Cabinet Minister Government of Maharashtra
- In office 15 December 2024 – 31 July 2025
- Minister: Agriculture
- Governor: C. P. Radhakrishnan
- Cabinet: Third Fadnavis ministry
- Chief Minister: Devendra Fadnavis
- Deputy CM: Eknath Shinde; Ajit Pawar;
- Guardian Minister: Akola
- Preceded by: Dhananjay Munde
- Succeeded by: Dattatray Vithoba Bharne

Member of the Maharashtra Legislative Assembly
- Incumbent
- Assumed office (2019-2024), (2024-Present)
- Preceded by: Rajabhau Waje
- Constituency: Sinner
- In office (1999-2004), (2004-2009), (2009 – 2014)
- Preceded by: Tukaram Dighole
- Succeeded by: Rajabhau Waje
- Constituency: Sinner

Personal details
- Born: 26 September 1957 (age 68) Nashik, Bombay State, India
- Party: Nationalist Congress Party (2019-Present), (1999-1999)
- Other political affiliations: Bharatiya Janata Party (2014-2019) Indian National Congress (2009-2014), (Before 1999) Shiv Sena (1999-2009)
- Alma mater: B.Sc, LLB From University of Pune

= Manikrao Kokate =

Indian politician

Manikrao Kokate is a politician from Nashik District of Maharashtra State. He is currently MLA of Sinnar Assembly Constituency on NCP Ticket. He has won from Sinnar assembly constituency 5 times.

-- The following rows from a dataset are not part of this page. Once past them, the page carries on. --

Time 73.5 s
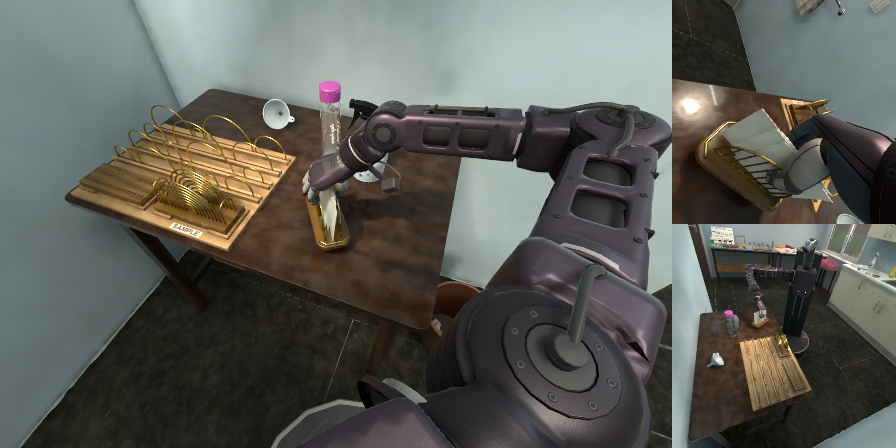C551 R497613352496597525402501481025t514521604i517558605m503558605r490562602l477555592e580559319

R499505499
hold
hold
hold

He has unsuccessfully contested as Independent candidate for 2019 Lok Sabha Elections from Nashik Lok Sabha Constituency.

== Political career ==
He started his political journey with Indian National Congress (INC) at young age. He left the Congress and joined the Nationalist Congress Party (NCP), which was founded by Sharad Pawar in 1999. After NCP denied him ticket for Sinnar Assembly Constituency, he switched to Shivsena and won the seat in 1999 and 2004 Maharashtra Assembly elections. Later he joined the rebellion of then Shivsena leader Narayan Rane and joined Congress along with Rane. He won from Sinnar for third time in 2009 assembly election on Congress ticket. He again switched to BJP for 2014 assembly election and was defeated by Shivsena candidate Rajabhau Waje. In 2019 Loksabha Elections, he fought as independent candidate from Nashik Lok Sabha seat, he was defeated by Shivsena candidate. He once again switched to NCP for 2019 assembly elections, he won the Sinnar assembly seat for 4th time by very thin margin. In the 2024 assembly elections, he won by a huge margin against the NCP Sharad Pawar's candidate, Uday Sangale.